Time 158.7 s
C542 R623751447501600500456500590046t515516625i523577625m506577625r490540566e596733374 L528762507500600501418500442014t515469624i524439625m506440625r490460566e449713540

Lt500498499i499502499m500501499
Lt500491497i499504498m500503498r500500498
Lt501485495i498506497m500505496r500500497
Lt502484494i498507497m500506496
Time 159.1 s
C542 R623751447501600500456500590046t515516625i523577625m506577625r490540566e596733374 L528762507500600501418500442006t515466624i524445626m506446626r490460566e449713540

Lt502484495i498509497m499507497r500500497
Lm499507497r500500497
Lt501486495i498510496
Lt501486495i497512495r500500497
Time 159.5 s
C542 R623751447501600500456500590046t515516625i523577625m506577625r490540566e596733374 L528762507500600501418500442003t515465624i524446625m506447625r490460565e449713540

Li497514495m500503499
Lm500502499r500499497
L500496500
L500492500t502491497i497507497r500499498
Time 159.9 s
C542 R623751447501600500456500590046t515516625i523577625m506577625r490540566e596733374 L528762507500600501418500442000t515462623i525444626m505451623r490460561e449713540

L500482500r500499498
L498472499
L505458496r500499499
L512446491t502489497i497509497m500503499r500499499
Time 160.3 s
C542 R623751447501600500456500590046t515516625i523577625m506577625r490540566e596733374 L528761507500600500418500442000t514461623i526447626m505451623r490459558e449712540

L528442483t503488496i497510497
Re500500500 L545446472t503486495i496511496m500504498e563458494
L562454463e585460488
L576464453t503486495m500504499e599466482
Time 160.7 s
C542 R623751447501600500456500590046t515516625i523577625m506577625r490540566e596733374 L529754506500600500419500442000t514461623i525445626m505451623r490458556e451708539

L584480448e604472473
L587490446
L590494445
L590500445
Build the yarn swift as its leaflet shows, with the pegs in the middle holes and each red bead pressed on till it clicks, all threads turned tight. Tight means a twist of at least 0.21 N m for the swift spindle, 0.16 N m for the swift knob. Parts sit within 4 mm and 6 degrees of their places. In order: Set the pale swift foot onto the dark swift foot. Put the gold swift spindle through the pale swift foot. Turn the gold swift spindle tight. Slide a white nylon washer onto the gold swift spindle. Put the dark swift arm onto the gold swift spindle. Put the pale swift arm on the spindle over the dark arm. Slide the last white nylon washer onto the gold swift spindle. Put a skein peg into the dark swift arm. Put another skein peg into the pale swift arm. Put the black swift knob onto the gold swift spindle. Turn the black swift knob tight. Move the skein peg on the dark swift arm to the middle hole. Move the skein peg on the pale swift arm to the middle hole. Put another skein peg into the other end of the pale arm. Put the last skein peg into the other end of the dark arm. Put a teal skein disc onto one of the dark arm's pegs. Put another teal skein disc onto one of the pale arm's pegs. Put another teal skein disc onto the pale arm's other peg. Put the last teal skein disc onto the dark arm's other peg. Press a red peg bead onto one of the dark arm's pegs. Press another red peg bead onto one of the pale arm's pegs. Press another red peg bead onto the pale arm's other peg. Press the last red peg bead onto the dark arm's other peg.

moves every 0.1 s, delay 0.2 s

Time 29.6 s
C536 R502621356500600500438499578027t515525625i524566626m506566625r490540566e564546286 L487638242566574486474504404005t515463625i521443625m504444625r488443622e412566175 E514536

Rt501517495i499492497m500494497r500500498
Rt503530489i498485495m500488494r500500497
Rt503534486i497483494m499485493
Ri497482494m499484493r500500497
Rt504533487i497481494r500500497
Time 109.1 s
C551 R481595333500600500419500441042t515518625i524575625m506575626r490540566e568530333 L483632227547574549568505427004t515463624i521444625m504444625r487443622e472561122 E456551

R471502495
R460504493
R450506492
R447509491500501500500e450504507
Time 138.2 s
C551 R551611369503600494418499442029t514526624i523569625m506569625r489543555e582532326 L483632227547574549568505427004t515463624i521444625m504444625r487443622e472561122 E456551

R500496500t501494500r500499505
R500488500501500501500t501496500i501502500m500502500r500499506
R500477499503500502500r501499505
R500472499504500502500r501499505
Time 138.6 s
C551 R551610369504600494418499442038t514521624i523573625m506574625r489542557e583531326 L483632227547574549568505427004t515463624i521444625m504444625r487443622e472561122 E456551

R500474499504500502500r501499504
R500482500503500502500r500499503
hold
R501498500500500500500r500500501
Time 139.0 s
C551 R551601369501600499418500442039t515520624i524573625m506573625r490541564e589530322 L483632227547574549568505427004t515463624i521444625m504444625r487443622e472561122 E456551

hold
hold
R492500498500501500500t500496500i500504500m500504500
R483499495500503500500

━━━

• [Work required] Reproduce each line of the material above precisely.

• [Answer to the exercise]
Time 158.7 s
C542 R623751447501600500456500590046t515516625i523577625m506577625r490540566e596733374 L528762507500600501418500442014t515469624i524439625m506440625r490460566e449713540

Lt500498499i499502499m500501499
Lt500491497i499504498m500503498r500500498
Lt501485495i498506497m500505496r500500497
Lt502484494i498507497m500506496
Time 159.1 s
C542 R623751447501600500456500590046t515516625i523577625m506577625r490540566e596733374 L528762507500600501418500442006t515466624i524445626m506446626r490460566e449713540

Lt502484495i498509497m499507497r500500497
Lm499507497r500500497
Lt501486495i498510496
Lt501486495i497512495r500500497
Time 159.5 s
C542 R623751447501600500456500590046t515516625i523577625m506577625r490540566e596733374 L528762507500600501418500442003t515465624i524446625m506447625r490460565e449713540

Li497514495m500503499
Lm500502499r500499497
L500496500
L500492500t502491497i497507497r500499498
Time 159.9 s
C542 R623751447501600500456500590046t515516625i523577625m506577625r490540566e596733374 L528762507500600501418500442000t515462623i525444626m505451623r490460561e449713540

L500482500r500499498
L498472499
L505458496r500499499
L512446491t502489497i497509497m500503499r500499499
Time 160.3 s
C542 R623751447501600500456500590046t515516625i523577625m506577625r490540566e596733374 L528761507500600500418500442000t514461623i526447626m505451623r490459558e449712540

L528442483t503488496i497510497
Re500500500 L545446472t503486495i496511496m500504498e563458494
L562454463e585460488
L576464453t503486495m500504499e599466482
Time 160.7 s
C542 R623751447501600500456500590046t515516625i523577625m506577625r490540566e596733374 L529754506500600500419500442000t514461623i525445626m505451623r490458556e451708539

L584480448e604472473
L587490446
L590494445
L590500445
Build the yarn swift as its leaflet shows, with the pegs in the middle holes and each red bead pressed on till it clicks, all threads turned tight. Tight means a twist of at least 0.21 N m for the swift spindle, 0.16 N m for the swift knob. Parts sit within 4 mm and 6 degrees of their places. In order: Set the pale swift foot onto the dark swift foot. Put the gold swift spindle through the pale swift foot. Turn the gold swift spindle tight. Slide a white nylon washer onto the gold swift spindle. Put the dark swift arm onto the gold swift spindle. Put the pale swift arm on the spindle over the dark arm. Slide the last white nylon washer onto the gold swift spindle. Put a skein peg into the dark swift arm. Put another skein peg into the pale swift arm. Put the black swift knob onto the gold swift spindle. Turn the black swift knob tight. Move the skein peg on the dark swift arm to the middle hole. Move the skein peg on the pale swift arm to the middle hole. Put another skein peg into the other end of the pale arm. Put the last skein peg into the other end of the dark arm. Put a teal skein disc onto one of the dark arm's pegs. Put another teal skein disc onto one of the pale arm's pegs. Put another teal skein disc onto the pale arm's other peg. Put the last teal skein disc onto the dark arm's other peg. Press a red peg bead onto one of the dark arm's pegs. Press another red peg bead onto one of the pale arm's pegs. Press another red peg bead onto the pale arm's other peg. Press the last red peg bead onto the dark arm's other peg.

moves every 0.1 s, delay 0.2 s

Time 29.6 s
C536 R502621356500600500438499578027t515525625i524566626m506566625r490540566e564546286 L487638242566574486474504404005t515463625i521443625m504444625r488443622e412566175 E514536

Rt501517495i499492497m500494497r500500498
Rt503530489i498485495m500488494r500500497
Rt503534486i497483494m499485493
Ri497482494m499484493r500500497
Rt504533487i497481494r500500497
Time 109.1 s
C551 R481595333500600500419500441042t515518625i524575625m506575626r490540566e568530333 L483632227547574549568505427004t515463624i521444625m504444625r487443622e472561122 E456551

R471502495
R460504493
R450506492
R447509491500501500500e450504507
Time 138.2 s
C551 R551611369503600494418499442029t514526624i523569625m506569625r489543555e582532326 L483632227547574549568505427004t515463624i521444625m504444625r487443622e472561122 E456551

R500496500t501494500r500499505
R500488500501500501500t501496500i501502500m500502500r500499506
R500477499503500502500r501499505
R500472499504500502500r501499505
Time 138.6 s
C551 R551610369504600494418499442038t514521624i523573625m506574625r489542557e583531326 L483632227547574549568505427004t515463624i521444625m504444625r487443622e472561122 E456551

R500474499504500502500r501499504
R500482500503500502500r500499503
hold
R501498500500500500500r500500501
Time 139.0 s
C551 R551601369501600499418500442039t515520624i524573625m506573625r490541564e589530322 L483632227547574549568505427004t515463624i521444625m504444625r487443622e472561122 E456551

hold
hold
R492500498500501500500t500496500i500504500m500504500
R483499495500503500500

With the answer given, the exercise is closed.